One year into the new government and skills policy is being reshaped. Not by legislation, but by the return of industrial strategy as an engine of reform.
When the Department for Business, Innovation and Skills was closed in 2016, responsibility for further and higher education moved to the Department for Education, marking a shift towards a more education-led approach.
Now the pendulum is swinging back: the new industrial strategy, published this week by the Department for Business and Trade, is shaping where investment flows and is fast becoming an organising framework for skills policy.
Here are five things we’ve learned from this week’s publication.
The industrial strategy is now a major force driving choices in skills policy
The so-called ‘IS-8’ sectors it identifies are now at the head of the queue for most new skills initiatives, such as the lifelong learning entitlement, foundation apprenticeships and short courses funded by the growth and skills levy.
This focus on key sectors is something we should get used to.
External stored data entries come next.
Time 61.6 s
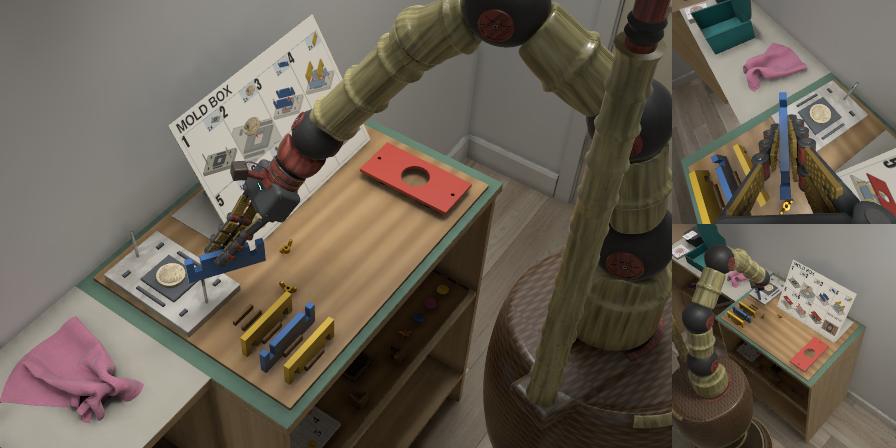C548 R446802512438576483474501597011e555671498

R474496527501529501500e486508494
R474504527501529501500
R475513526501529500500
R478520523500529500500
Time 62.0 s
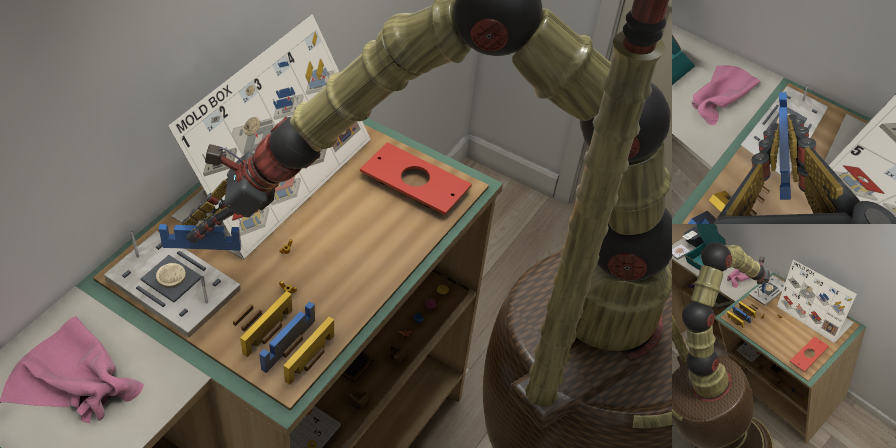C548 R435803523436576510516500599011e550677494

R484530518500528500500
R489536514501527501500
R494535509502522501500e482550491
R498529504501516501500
The strategy has buy-in from across government, including the Treasury for which it is a helpful mechanism to force spending choices.
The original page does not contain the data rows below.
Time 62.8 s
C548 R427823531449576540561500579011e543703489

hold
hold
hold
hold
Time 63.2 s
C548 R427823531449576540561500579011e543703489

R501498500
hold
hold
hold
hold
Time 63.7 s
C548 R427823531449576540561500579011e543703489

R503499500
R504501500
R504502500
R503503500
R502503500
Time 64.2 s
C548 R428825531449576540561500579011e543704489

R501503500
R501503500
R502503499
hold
It is deliberately focused on the long term, and this government is both more stable and more ideologically committed to an industrial strategy than the last government to develop one in 2017, so the approach is likely to be in place for the rest of this parliament.
But its sectoral approach is uneven
Looking across the individual sector plans published so far, we see different approaches.
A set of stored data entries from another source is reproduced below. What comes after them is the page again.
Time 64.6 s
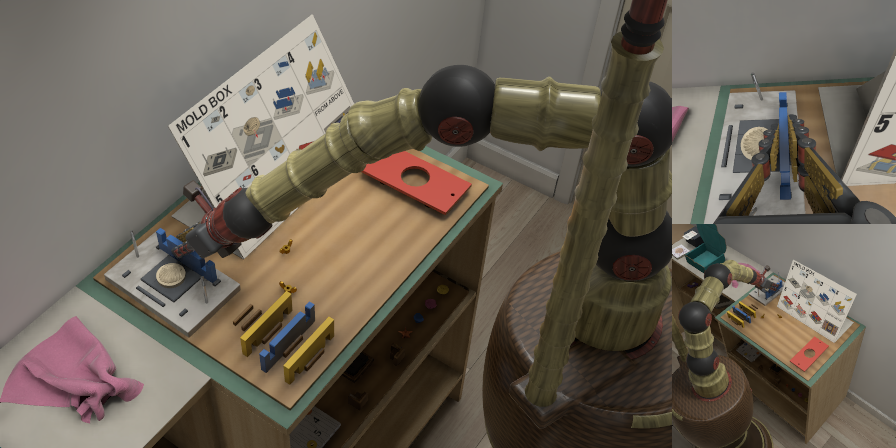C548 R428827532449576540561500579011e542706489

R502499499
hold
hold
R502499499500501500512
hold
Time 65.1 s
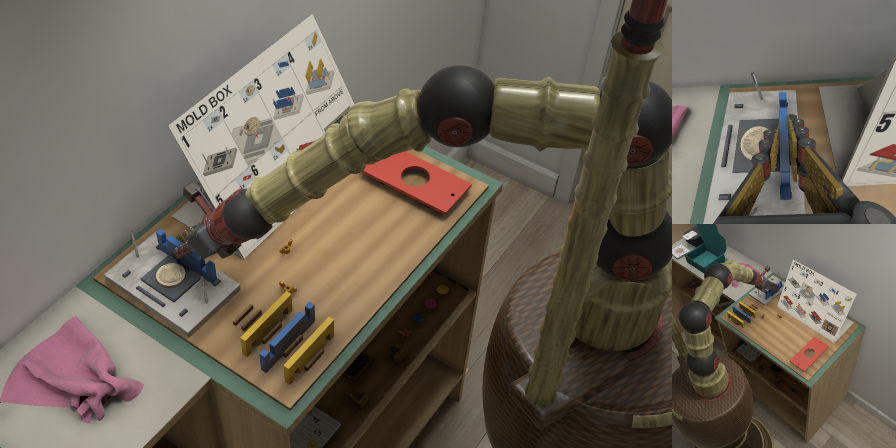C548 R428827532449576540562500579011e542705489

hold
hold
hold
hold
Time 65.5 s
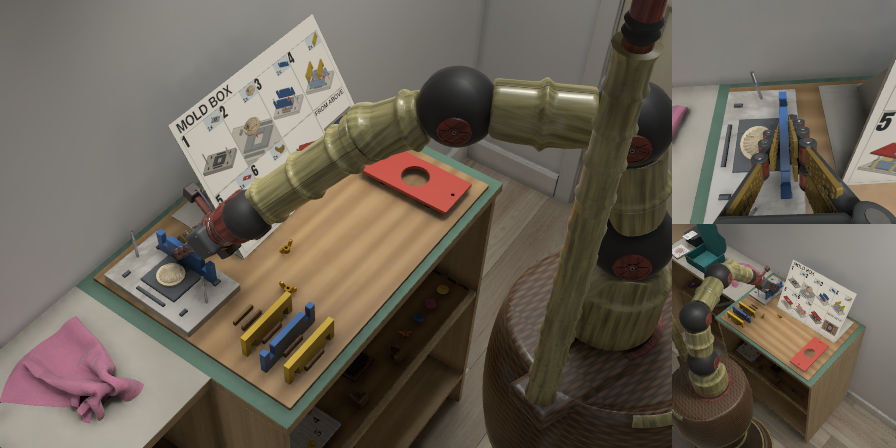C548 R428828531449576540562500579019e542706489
Advanced manufacturing and defence sectors are to benefit from specific investment and new programmes, building on an existing skills package for construction, whilst others do not.
This shows the government is thinking sectorally: responding to those who can make a compelling case for their skills needs and, crucially, are able to be a partner in meeting them.
For other sectors to benefit from similar attention they will need to develop their own proposals; the workforce strategies due to be developed – starting with one for clean energy – are a crucial opportunity for this.
More growth and skills levy flexibility, but this may be it for now
Plans to allow the levy to fund short courses in IS-8 sectors are the first meaningful example of the flexibility many employers and training providers have been calling for.
The strategy’s reference to these being rolled out in ‘waves’ from next spring suggests it will be phased in over several years, potentially linked to the slow growth in levy receipts over the parliament.
But it is difficult to see where funding for any significant further flexibility will come from in the medium term; the £1.2 billion for skills announced in the spending review will mostly be spent on a rise in 16-19 learners and other pressures, and much of the forecast rise in the apprenticeship budget will go towards reforms already announced.
Short courses are a welcome change, but confirm the new levy is falling a long way short of the kind of flexibility Labour promised before the election.
Skills England is just one voice in the system
The industrial strategy includes many references to Skills England but these typically refer to convening stakeholders, and informing and implementing policy rather than deciding it. For example, Skills England is tasked with feeding into new workforce strategies for IS-8 sectors but these will be coordinated and published by relevant departments which will be listening to others too.
Skills England certainly matters. But for all the focus it has received over recent months, it will be just one voice influencing government decisions. Real power over system-wide changes to skills policy continues to lie with the Department for Education and Treasury.
Skills policy is having its moment
Stepping back, it is striking to see how much more the industrial strategy and various sector plans focus on vocational and technical education than higher education.
There were some warm words for universities, but almost no policy.
This reflects the importance the government attaches to building a stronger and more diverse skills pipeline for the high-growth sectors, but also the political benefits of focusing on skills, given that investment in apprenticeships and other forms of training is far more popular than more money for higher education.